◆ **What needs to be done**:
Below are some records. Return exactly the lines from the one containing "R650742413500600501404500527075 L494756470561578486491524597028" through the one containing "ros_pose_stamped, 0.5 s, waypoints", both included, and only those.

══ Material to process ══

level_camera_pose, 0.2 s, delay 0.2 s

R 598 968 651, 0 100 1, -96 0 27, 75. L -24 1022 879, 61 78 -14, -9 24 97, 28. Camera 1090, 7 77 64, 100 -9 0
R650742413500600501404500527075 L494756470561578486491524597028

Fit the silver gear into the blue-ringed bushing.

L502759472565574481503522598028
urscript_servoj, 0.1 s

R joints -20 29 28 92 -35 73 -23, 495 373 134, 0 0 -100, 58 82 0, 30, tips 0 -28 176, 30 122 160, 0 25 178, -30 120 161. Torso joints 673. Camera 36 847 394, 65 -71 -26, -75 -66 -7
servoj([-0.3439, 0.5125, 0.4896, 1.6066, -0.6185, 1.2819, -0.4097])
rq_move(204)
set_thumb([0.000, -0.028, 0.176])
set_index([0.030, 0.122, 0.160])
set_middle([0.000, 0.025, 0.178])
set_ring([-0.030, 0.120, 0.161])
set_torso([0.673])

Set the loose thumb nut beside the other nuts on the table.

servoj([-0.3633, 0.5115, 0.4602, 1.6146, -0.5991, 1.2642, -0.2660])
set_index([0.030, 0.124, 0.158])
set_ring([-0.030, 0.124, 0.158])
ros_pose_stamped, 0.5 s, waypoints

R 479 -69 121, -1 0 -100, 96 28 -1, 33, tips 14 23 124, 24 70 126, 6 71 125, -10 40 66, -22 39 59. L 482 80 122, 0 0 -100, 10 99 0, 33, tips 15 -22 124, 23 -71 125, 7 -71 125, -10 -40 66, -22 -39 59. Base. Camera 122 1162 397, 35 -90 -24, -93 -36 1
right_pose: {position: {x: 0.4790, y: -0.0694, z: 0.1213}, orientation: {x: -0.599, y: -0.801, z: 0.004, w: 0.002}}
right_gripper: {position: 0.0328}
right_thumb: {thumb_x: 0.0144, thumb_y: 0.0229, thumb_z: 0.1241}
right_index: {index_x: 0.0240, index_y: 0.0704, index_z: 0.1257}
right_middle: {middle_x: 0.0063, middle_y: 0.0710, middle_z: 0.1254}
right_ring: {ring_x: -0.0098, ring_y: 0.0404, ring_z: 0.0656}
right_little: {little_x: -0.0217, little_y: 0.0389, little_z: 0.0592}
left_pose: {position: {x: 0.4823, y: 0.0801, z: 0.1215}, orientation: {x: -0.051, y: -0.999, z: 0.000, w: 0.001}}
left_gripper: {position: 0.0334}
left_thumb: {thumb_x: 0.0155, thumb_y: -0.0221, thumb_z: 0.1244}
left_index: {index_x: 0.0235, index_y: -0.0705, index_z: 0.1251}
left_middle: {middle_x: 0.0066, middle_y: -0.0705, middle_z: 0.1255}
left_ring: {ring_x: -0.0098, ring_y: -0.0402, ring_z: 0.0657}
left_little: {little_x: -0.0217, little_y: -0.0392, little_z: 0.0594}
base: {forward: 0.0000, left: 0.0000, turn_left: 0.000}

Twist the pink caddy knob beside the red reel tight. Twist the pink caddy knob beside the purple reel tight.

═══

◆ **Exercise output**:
R650742413500600501404500527075 L494756470561578486491524597028

Fit the silver gear into the blue-ringed bushing.

L502759472565574481503522598028
urscript_servoj, 0.1 s

R joints -20 29 28 92 -35 73 -23, 495 373 134, 0 0 -100, 58 82 0, 30, tips 0 -28 176, 30 122 160, 0 25 178, -30 120 161. Torso joints 673. Camera 36 847 394, 65 -71 -26, -75 -66 -7
servoj([-0.3439, 0.5125, 0.4896, 1.6066, -0.6185, 1.2819, -0.4097])
rq_move(204)
set_thumb([0.000, -0.028, 0.176])
set_index([0.030, 0.122, 0.160])
set_middle([0.000, 0.025, 0.178])
set_ring([-0.030, 0.120, 0.161])
set_torso([0.673])

Set the loose thumb nut beside the other nuts on the table.

servoj([-0.3633, 0.5115, 0.4602, 1.6146, -0.5991, 1.2642, -0.2660])
set_index([0.030, 0.124, 0.158])
set_ring([-0.030, 0.124, 0.158])
ros_pose_stamped, 0.5 s, waypoints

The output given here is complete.